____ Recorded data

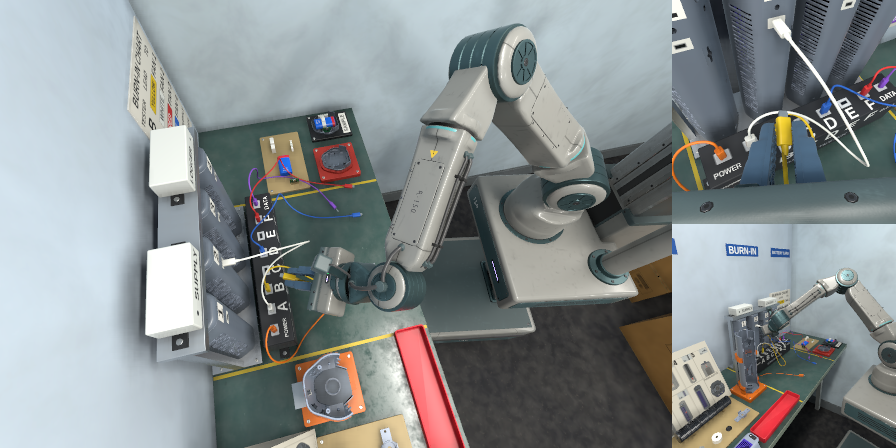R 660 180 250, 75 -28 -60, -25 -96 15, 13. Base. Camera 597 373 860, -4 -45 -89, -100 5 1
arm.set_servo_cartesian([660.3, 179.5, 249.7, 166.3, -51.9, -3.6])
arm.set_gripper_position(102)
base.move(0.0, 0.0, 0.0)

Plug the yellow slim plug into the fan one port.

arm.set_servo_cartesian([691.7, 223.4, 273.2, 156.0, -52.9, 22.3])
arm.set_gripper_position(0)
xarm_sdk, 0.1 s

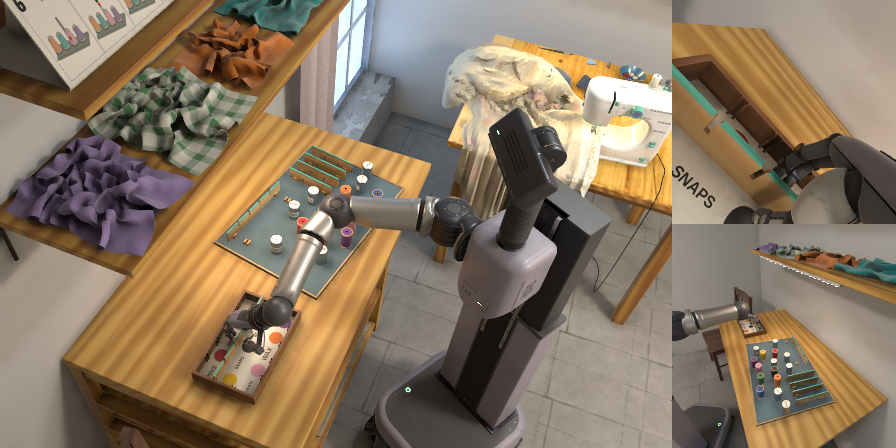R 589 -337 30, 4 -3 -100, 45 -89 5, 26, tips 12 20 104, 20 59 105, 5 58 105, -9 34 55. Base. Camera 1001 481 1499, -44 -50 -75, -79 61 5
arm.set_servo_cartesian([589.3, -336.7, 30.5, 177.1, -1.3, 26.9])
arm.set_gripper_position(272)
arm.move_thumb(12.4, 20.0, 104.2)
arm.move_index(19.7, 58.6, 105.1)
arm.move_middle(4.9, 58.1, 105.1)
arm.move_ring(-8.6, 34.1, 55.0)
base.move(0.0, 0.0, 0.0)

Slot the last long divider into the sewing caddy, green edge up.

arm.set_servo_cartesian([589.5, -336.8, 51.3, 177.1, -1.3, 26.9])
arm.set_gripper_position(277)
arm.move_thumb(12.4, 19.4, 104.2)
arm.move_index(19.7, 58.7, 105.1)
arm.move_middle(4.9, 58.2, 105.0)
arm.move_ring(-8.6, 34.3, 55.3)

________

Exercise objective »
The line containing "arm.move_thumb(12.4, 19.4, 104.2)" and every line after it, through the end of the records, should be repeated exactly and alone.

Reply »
arm.move_thumb(12.4, 19.4, 104.2)
arm.move_index(19.7, 58.7, 105.1)
arm.move_middle(4.9, 58.2, 105.0)
arm.move_ring(-8.6, 34.3, 55.3)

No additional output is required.